My research is situated at the intersection of environmental history, more-than-human geography and the interdisciplinary environmental humanities. It is primarily concerned with contested knowledges within broader cultural framings of authority, expertise, and landscapes.

Currently a Senior Lecturer at Macquarie University, I hold a PhD from ANU and undertook a postdoctoral candidacy at the University of Wollongong. I am the author of Flood Country: An Environmental History of the Murray-Darling Basin(2012) and co-editor of Climate, Science, and Colonization: Histories from Australia and New Zealand(2014, with James Beattie and Matthew Henry) and Eco-Cultural Networks and the British Empire: New Views on Environmental History(2015, with Beattie and Edward Melillo).

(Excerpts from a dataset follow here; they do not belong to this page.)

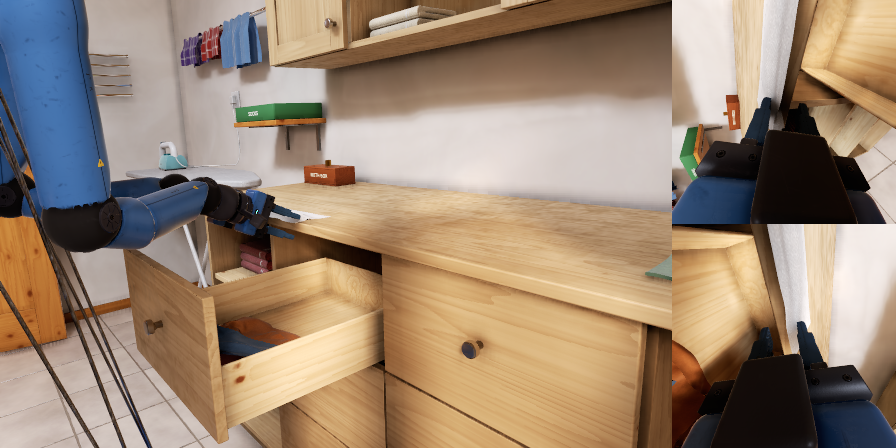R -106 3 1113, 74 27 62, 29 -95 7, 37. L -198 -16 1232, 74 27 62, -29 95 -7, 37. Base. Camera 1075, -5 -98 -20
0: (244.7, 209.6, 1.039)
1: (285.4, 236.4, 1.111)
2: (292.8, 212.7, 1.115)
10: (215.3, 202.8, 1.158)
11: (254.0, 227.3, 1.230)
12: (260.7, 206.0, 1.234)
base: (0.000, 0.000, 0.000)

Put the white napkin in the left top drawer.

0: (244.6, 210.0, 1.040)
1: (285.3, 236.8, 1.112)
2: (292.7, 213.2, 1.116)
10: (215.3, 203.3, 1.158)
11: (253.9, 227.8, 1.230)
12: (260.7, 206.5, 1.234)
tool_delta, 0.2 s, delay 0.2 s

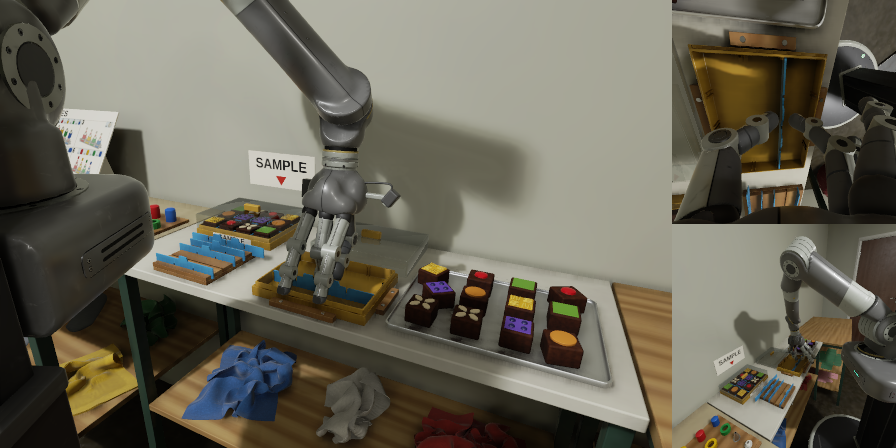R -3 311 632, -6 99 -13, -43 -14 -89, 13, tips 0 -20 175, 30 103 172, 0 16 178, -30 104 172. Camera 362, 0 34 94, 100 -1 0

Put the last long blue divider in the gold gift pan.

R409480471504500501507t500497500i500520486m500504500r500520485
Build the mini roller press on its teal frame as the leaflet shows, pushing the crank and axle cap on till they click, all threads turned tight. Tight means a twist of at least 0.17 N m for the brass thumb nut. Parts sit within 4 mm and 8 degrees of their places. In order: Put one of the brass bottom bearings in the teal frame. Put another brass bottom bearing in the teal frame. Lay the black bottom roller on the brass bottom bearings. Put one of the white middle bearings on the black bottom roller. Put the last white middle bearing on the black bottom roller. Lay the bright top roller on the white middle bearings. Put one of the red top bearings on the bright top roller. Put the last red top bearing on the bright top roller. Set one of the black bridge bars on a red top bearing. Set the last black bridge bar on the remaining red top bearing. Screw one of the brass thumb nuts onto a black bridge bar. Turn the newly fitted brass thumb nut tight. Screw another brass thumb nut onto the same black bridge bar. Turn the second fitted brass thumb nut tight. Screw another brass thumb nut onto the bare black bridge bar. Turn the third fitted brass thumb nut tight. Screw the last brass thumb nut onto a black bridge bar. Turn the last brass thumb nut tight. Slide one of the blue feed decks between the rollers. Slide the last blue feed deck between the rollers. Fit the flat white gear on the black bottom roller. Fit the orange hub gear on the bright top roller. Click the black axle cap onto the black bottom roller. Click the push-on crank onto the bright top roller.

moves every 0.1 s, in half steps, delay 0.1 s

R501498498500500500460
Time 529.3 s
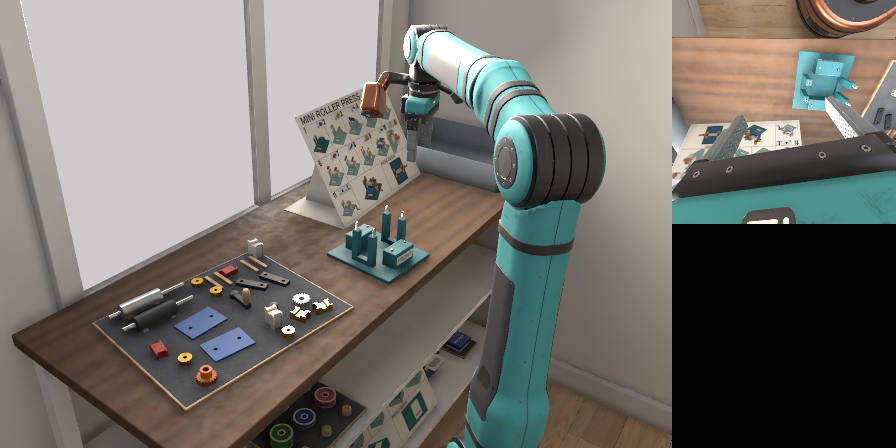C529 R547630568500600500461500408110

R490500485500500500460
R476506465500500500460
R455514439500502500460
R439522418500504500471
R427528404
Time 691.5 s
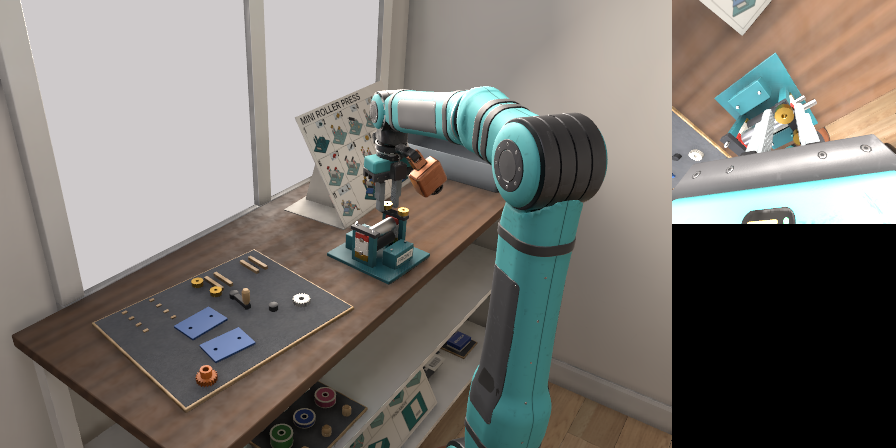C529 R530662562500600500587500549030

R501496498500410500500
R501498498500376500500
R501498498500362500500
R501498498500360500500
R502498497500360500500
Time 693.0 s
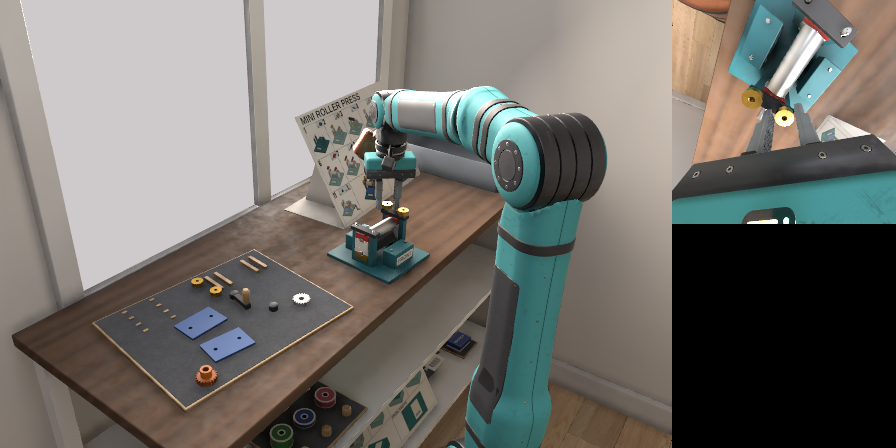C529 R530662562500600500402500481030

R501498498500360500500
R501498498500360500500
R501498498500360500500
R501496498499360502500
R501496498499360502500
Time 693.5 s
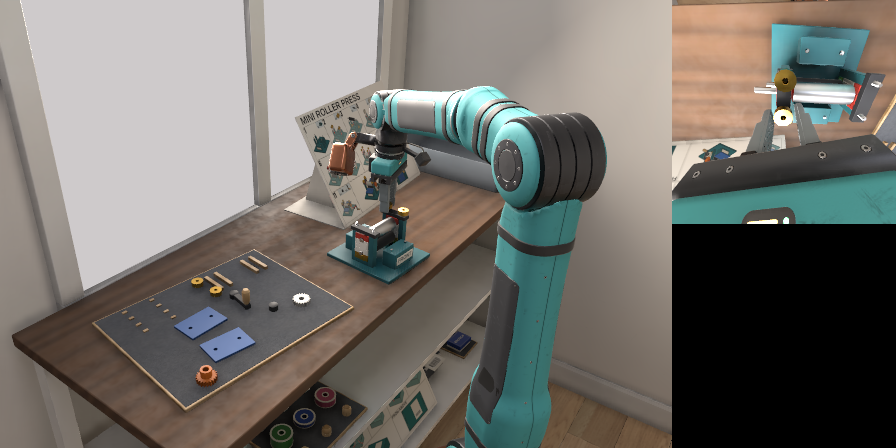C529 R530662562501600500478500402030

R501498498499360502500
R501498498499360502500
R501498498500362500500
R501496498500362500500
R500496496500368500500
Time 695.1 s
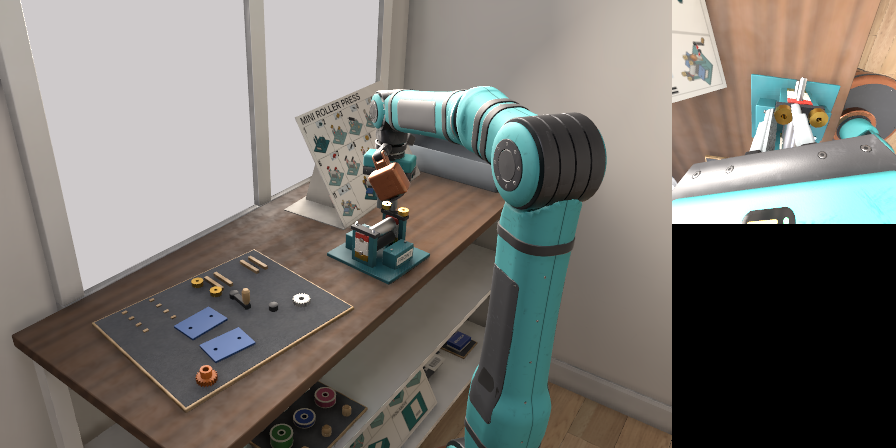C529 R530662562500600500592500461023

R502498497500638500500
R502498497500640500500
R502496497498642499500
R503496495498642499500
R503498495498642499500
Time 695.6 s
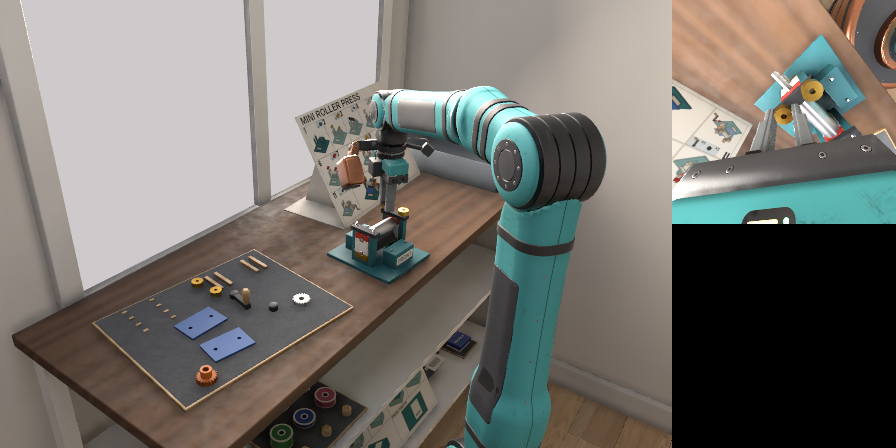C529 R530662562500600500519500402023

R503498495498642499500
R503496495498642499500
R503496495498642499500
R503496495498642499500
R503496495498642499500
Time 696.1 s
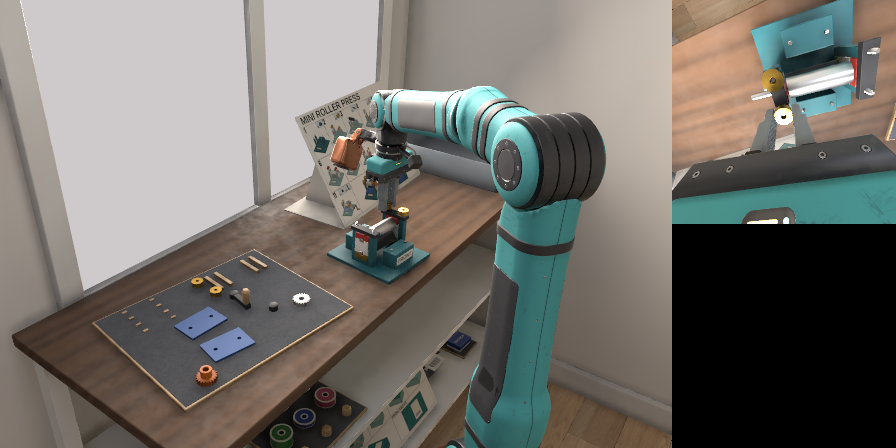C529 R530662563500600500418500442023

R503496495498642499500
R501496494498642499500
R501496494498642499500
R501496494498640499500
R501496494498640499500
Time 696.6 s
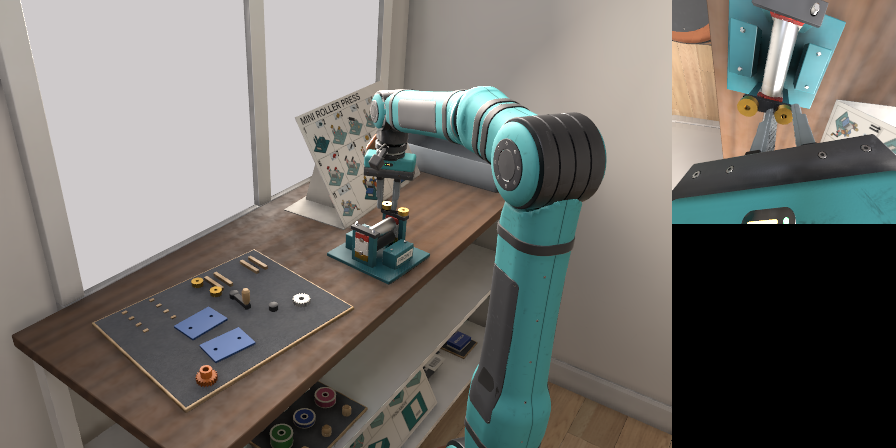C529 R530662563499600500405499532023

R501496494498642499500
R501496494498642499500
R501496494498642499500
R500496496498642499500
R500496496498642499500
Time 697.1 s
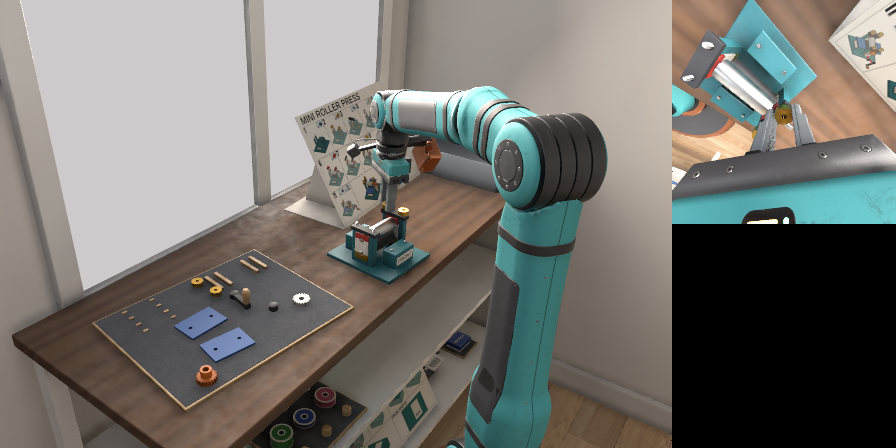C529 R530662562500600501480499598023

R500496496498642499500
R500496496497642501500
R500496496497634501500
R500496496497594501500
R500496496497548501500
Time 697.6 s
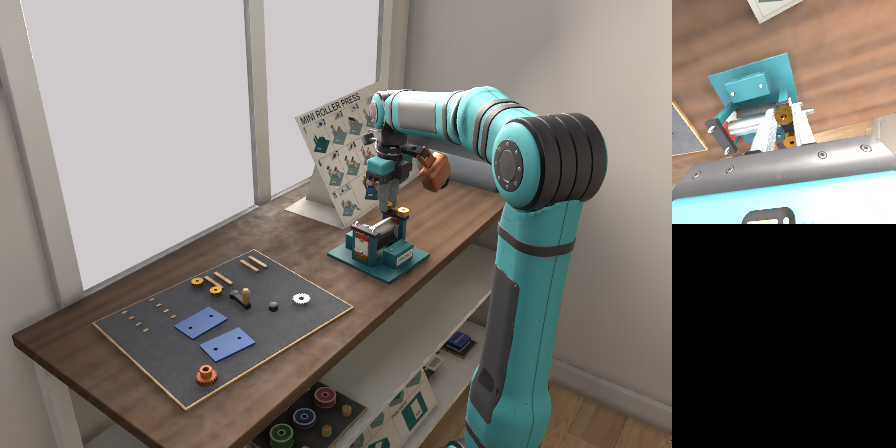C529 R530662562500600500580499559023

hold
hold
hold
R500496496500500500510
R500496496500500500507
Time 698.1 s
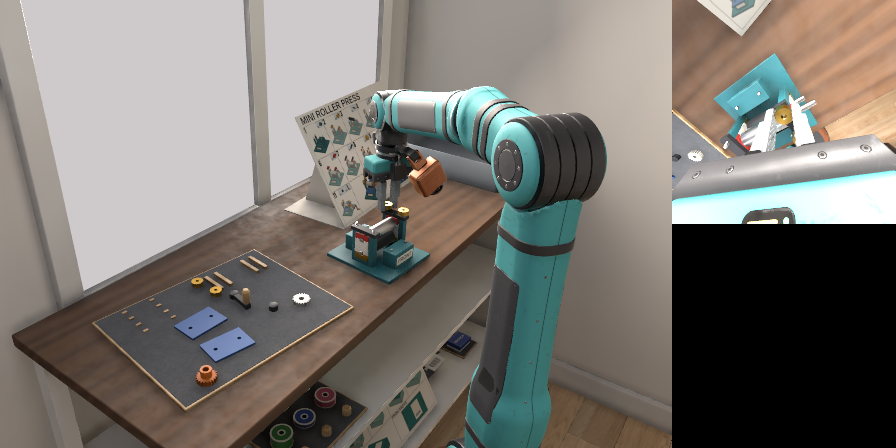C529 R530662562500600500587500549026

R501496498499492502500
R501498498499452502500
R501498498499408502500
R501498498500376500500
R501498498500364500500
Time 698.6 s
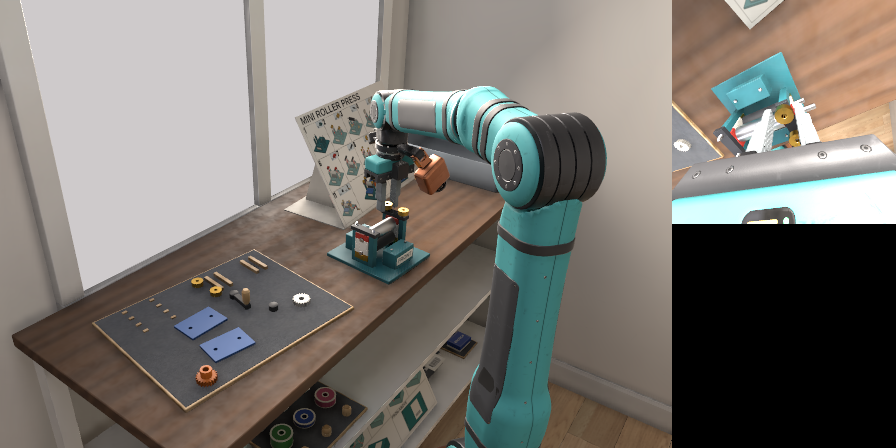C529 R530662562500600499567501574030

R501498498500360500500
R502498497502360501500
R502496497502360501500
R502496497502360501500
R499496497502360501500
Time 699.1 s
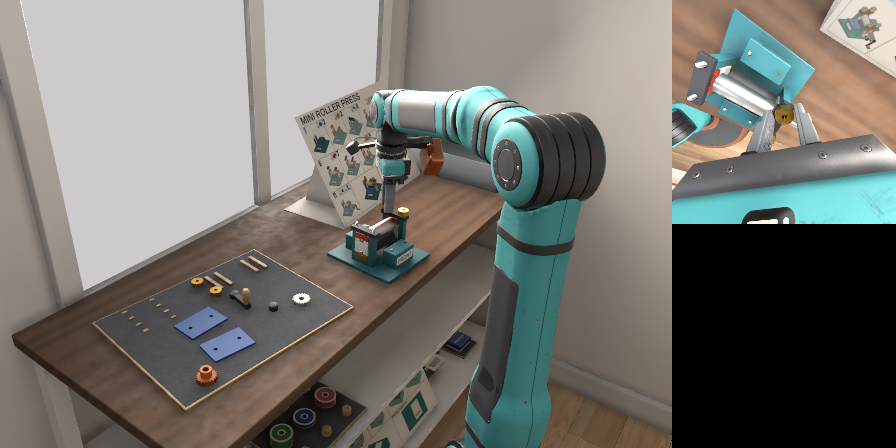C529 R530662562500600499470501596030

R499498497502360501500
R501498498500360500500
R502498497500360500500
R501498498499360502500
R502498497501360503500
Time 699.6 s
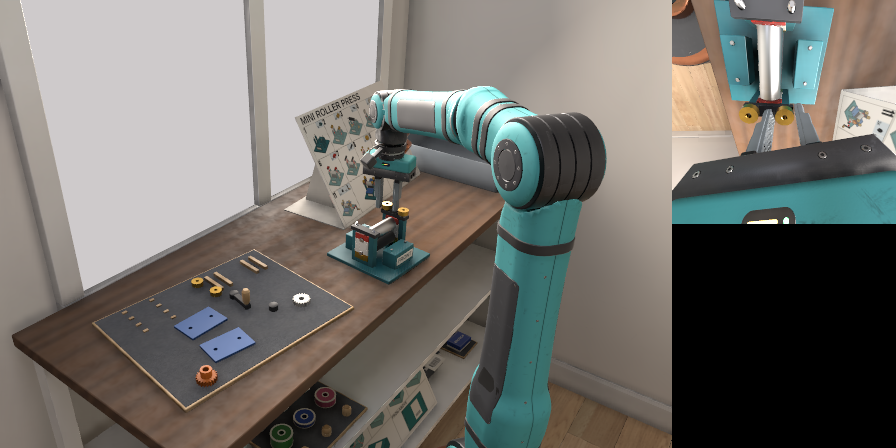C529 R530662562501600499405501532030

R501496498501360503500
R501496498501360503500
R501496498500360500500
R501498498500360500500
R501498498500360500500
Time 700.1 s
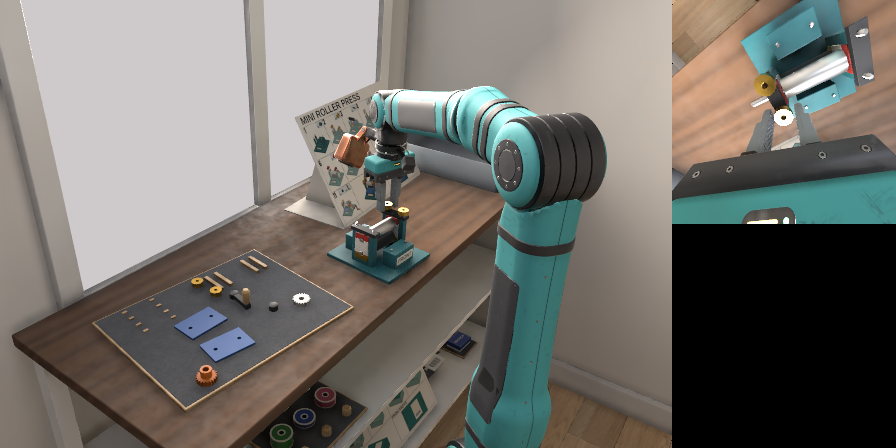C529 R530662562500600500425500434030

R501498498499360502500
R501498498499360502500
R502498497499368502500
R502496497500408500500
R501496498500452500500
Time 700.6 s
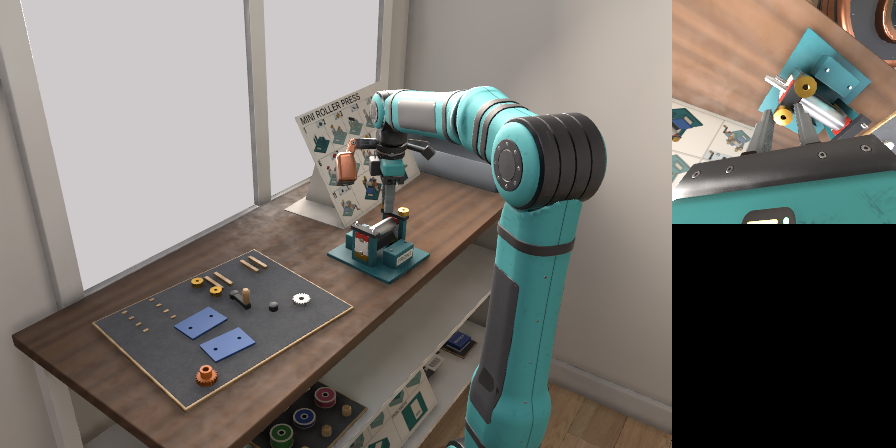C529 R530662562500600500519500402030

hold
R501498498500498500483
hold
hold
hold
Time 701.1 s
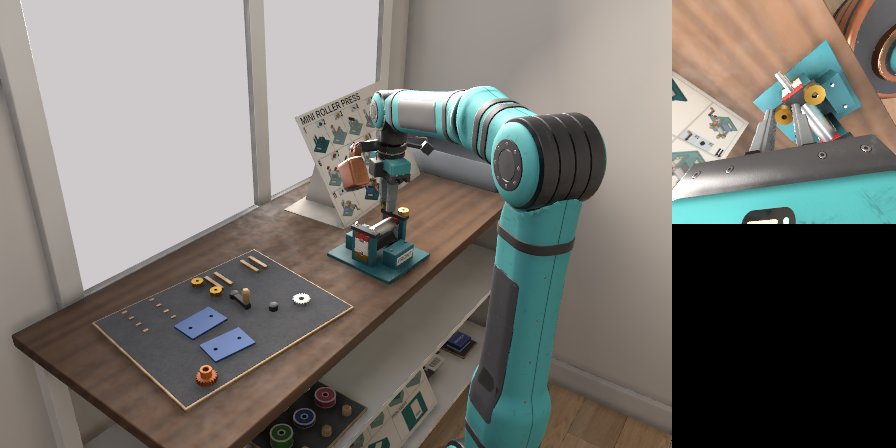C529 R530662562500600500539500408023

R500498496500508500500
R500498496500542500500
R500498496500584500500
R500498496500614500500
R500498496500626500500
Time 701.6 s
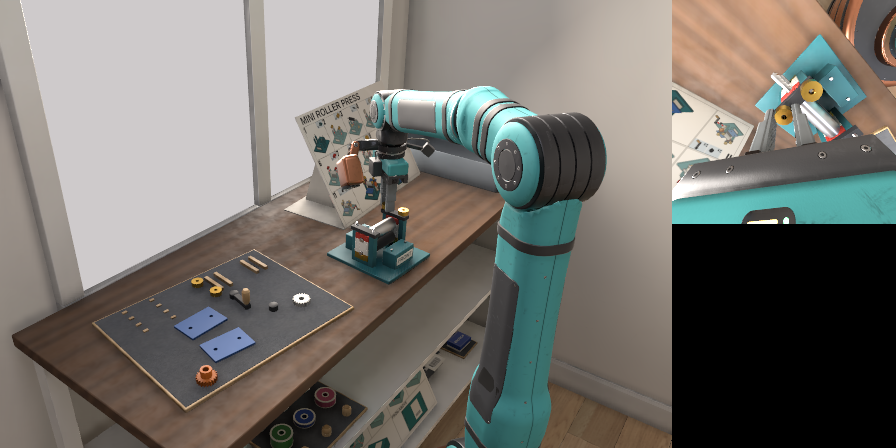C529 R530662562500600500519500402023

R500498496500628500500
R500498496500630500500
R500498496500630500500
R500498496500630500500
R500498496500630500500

I coordinate the Environmental Humanities undergraduate teaching program and co-lead the Environmental Humanities research group at Macquarie University. I am co-editor of the Living Lexicon in the Environmental Humanities journal.

I am interested in the connections between human and non-human shadow places. How are shadow places produced with differential consequences within a more-than-human world? How are social, environmental, and multispecies justice and injustices intertwined and mutually constitutive? I am also interested in the way shadow places are historical produced and connected to process of colonisation, especially in Australia. I have most directly engaged with the concept of shadow places in the following co-authored article.

McLean, J., Lonsdale, A., Hammersley, L., O'Gorman, E., & Miller, F. (2018). Shadow waters: Making Australian water cultures visible. Transactions of the Institute of British Geographers.